Note: $M=\mu_o \sigma R \omega$, but not every formula works for that solution, because of the $B_a$.

Once we get agreement with the inside, then we'll take a closer look at the outside. Please let me know if you were able to follow the calculations.

Yes I was able to follow the calculations.
Would B_outside be $$-\frac{M_0 R^3}{3 \mu_0 r^2} \left( \cos(\theta) \mathbf{\hat{r}} + \frac{\sin(\theta)}{r}\mathbf{\hat{\theta}} \right)$$?

 

[Charles Link]

Would B_outside be

See the last link of post 5. It's post 7 of the "link". I would need to study this in detail=I don't have extra time at the moment, but don't forget to include $B_a$ besides the contribution to $B$ from the magnetization. For the magnetization, you of course need to use what I just computed in post 8.

 

[Charles Link]

and a follow-on: For the $\hat{a}_r$ component, when you take the derivative of $1/r^2$, you get $-2/r^3$, (using the gradient per the link I mentioned above). I'm not going to check all of the signs, but what you have looks almost correct, but both terms are with a $1/r^3$. Don't forget to include the original $B_a$ though.

 

[milkism]

and a follow-on: For the $\hat{a}_r$ component, when you take the derivative of $1/r^2$, you get $-2/r^3$, (using the gradient per the link I mentioned above). I'm not going to check all of the signs, but what you have looks almost correct, but both terms are with a $1/r^3$. Don't forget to include the original $B_a$ though.

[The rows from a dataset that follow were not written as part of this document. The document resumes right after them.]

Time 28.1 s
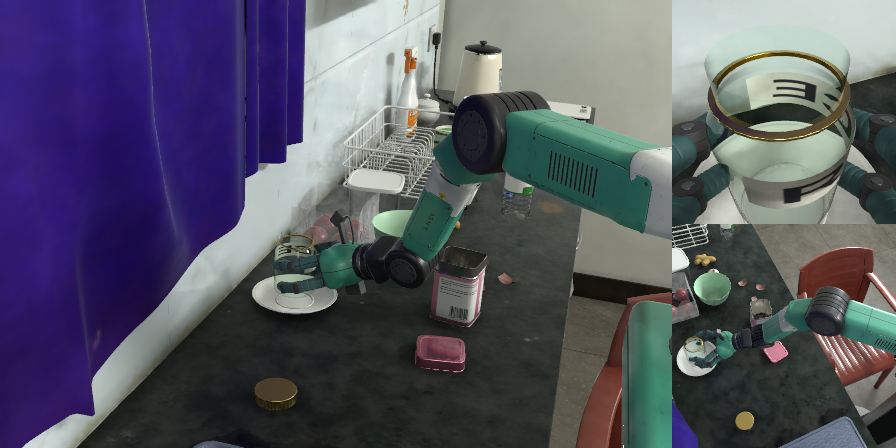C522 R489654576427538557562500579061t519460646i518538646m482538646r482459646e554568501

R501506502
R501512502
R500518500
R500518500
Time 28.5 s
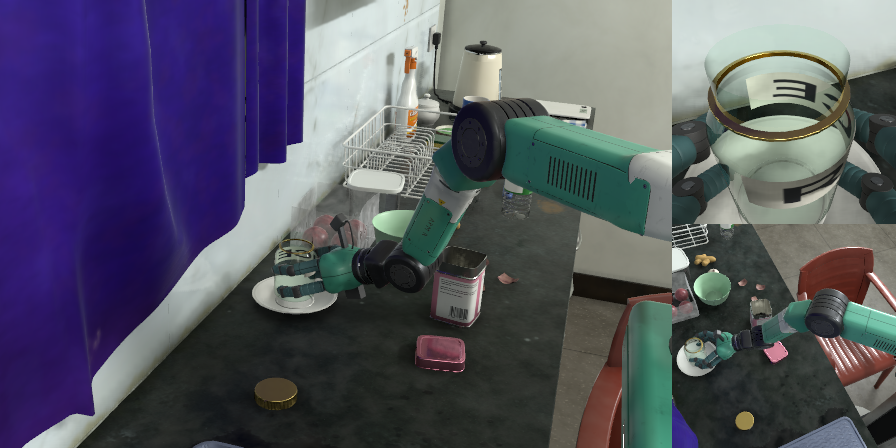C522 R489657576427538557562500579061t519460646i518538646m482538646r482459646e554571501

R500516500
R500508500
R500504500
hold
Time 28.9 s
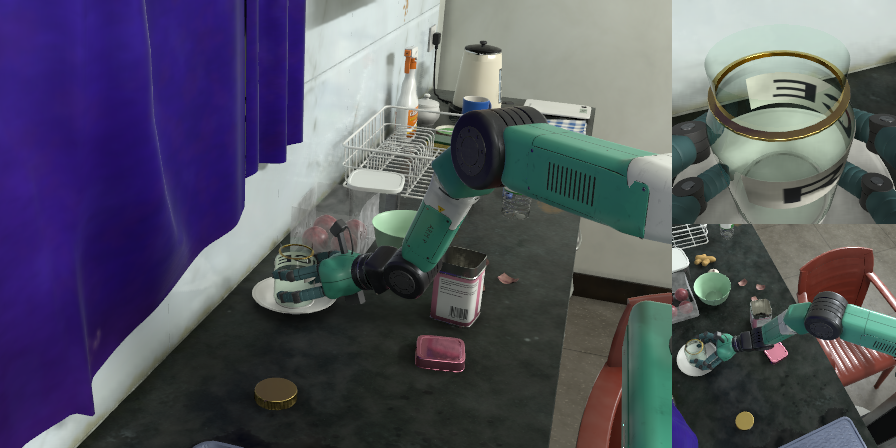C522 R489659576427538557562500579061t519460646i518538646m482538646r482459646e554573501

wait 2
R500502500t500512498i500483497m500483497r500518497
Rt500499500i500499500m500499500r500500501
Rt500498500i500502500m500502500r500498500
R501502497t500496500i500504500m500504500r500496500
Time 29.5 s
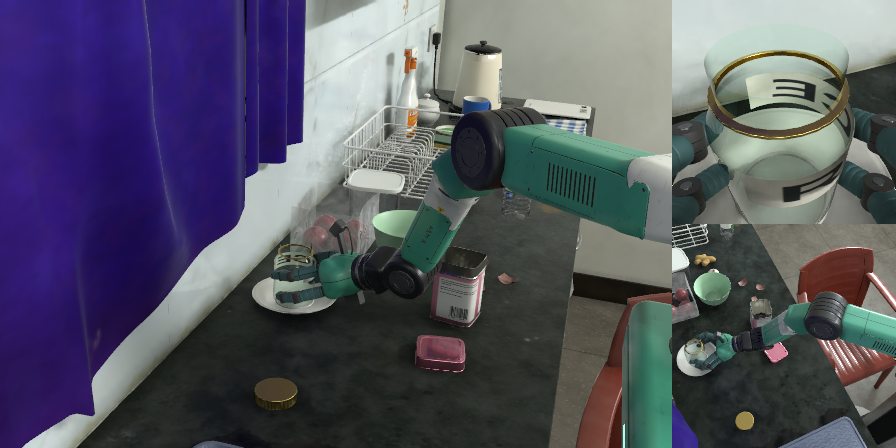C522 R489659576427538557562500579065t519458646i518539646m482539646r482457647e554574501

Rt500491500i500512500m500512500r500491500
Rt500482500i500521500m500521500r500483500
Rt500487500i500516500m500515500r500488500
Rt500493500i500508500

True, also forgot to take the negative when doing the gradient it should be this $\frac{M_0 R^3}{3 \mu_0 r^3} \left( 2\cos(\theta) \mathbf{\hat{r} + \sin(\theta)}\mathbf{\hat{\theta}} \right)$. So we have $B_i = B_a - \frac{M}{3 \mu_0}$

 

[Charles Link]

Looks good for $B_{outside}$, but add $B_a=B_o \hat{z}$.

For $B_i$, what I have in post 8 is complete. (You don't need to add any $B_a$ to that). The expression $B_i=B_a-M/(3 \mu_o)$ is not correct though=we have $H_i =H_a-M/(3 \mu_o)$, but $B_i=\mu_o H+M=\mu_o H_a-M/3+M=B_a+(2/3)M$.

 

[Charles Link]

One additional item=I put the "link" in post 5 above, but I think this one is worth repeating=this "link" ties together the magnetic surface current method and the magnetic pole method with a simple example. You should find it good reading. See https://www.physicsforums.com/threads/a-magnetostatics-problem-of-interest-2.971045/
It should be noted that currents in conductors also contribute to $H$ in the pole method, with a calculation using Biot-Savart divided by $\mu_o$. I may have mentioned this later in the thread, but I don't see it in the first couple of posts.